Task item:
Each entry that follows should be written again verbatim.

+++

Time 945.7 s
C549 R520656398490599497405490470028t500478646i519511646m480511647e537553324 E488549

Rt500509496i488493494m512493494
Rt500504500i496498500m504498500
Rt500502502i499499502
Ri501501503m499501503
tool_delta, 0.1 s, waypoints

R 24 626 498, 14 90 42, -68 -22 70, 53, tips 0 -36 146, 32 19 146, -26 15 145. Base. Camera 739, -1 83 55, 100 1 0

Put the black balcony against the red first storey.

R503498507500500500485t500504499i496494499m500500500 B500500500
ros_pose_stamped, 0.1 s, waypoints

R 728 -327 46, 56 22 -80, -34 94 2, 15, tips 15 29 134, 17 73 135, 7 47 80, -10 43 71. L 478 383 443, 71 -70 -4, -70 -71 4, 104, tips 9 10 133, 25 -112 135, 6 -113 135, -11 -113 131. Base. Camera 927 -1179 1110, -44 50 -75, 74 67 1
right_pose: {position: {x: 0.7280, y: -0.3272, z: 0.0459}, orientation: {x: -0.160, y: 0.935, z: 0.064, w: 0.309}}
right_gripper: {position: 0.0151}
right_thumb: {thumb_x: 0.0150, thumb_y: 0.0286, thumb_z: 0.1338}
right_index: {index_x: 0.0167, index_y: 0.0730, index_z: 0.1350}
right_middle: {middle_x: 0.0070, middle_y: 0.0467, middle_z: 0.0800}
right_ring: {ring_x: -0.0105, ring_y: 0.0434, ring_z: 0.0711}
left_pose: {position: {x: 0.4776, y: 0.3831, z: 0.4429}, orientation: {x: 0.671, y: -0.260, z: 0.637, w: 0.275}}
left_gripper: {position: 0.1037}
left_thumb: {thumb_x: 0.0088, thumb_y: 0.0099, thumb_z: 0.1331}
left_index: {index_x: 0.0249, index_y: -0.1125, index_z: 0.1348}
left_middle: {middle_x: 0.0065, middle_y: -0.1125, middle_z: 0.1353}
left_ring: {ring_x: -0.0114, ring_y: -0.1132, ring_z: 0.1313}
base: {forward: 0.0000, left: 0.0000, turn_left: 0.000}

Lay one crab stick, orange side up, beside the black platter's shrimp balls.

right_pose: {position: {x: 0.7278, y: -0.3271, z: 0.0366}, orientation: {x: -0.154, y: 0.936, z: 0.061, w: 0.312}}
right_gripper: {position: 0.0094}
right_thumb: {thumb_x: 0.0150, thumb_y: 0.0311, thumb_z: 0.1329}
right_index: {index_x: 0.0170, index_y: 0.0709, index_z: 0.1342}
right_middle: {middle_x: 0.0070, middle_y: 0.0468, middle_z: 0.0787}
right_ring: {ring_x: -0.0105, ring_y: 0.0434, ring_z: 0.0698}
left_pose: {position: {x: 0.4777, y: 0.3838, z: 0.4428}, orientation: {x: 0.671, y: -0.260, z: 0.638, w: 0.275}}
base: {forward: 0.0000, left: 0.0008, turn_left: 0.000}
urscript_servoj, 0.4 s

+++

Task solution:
Time 945.7 s
C549 R520656398490599497405490470028t500478646i519511646m480511647e537553324 E488549

Rt500509496i488493494m512493494
Rt500504500i496498500m504498500
Rt500502502i499499502
Ri501501503m499501503
tool_delta, 0.1 s, waypoints

R 24 626 498, 14 90 42, -68 -22 70, 53, tips 0 -36 146, 32 19 146, -26 15 145. Base. Camera 739, -1 83 55, 100 1 0

Put the black balcony against the red first storey.

R503498507500500500485t500504499i496494499m500500500 B500500500
ros_pose_stamped, 0.1 s, waypoints

R 728 -327 46, 56 22 -80, -34 94 2, 15, tips 15 29 134, 17 73 135, 7 47 80, -10 43 71. L 478 383 443, 71 -70 -4, -70 -71 4, 104, tips 9 10 133, 25 -112 135, 6 -113 135, -11 -113 131. Base. Camera 927 -1179 1110, -44 50 -75, 74 67 1
right_pose: {position: {x: 0.7280, y: -0.3272, z: 0.0459}, orientation: {x: -0.160, y: 0.935, z: 0.064, w: 0.309}}
right_gripper: {position: 0.0151}
right_thumb: {thumb_x: 0.0150, thumb_y: 0.0286, thumb_z: 0.1338}
right_index: {index_x: 0.0167, index_y: 0.0730, index_z: 0.1350}
right_middle: {middle_x: 0.0070, middle_y: 0.0467, middle_z: 0.0800}
right_ring: {ring_x: -0.0105, ring_y: 0.0434, ring_z: 0.0711}
left_pose: {position: {x: 0.4776, y: 0.3831, z: 0.4429}, orientation: {x: 0.671, y: -0.260, z: 0.637, w: 0.275}}
left_gripper: {position: 0.1037}
left_thumb: {thumb_x: 0.0088, thumb_y: 0.0099, thumb_z: 0.1331}
left_index: {index_x: 0.0249, index_y: -0.1125, index_z: 0.1348}
left_middle: {middle_x: 0.0065, middle_y: -0.1125, middle_z: 0.1353}
left_ring: {ring_x: -0.0114, ring_y: -0.1132, ring_z: 0.1313}
base: {forward: 0.0000, left: 0.0000, turn_left: 0.000}

Lay one crab stick, orange side up, beside the black platter's shrimp balls.

right_pose: {position: {x: 0.7278, y: -0.3271, z: 0.0366}, orientation: {x: -0.154, y: 0.936, z: 0.061, w: 0.312}}
right_gripper: {position: 0.0094}
right_thumb: {thumb_x: 0.0150, thumb_y: 0.0311, thumb_z: 0.1329}
right_index: {index_x: 0.0170, index_y: 0.0709, index_z: 0.1342}
right_middle: {middle_x: 0.0070, middle_y: 0.0468, middle_z: 0.0787}
right_ring: {ring_x: -0.0105, ring_y: 0.0434, ring_z: 0.0698}
left_pose: {position: {x: 0.4777, y: 0.3838, z: 0.4428}, orientation: {x: 0.671, y: -0.260, z: 0.638, w: 0.275}}
base: {forward: 0.0000, left: 0.0008, turn_left: 0.000}
urscript_servoj, 0.4 s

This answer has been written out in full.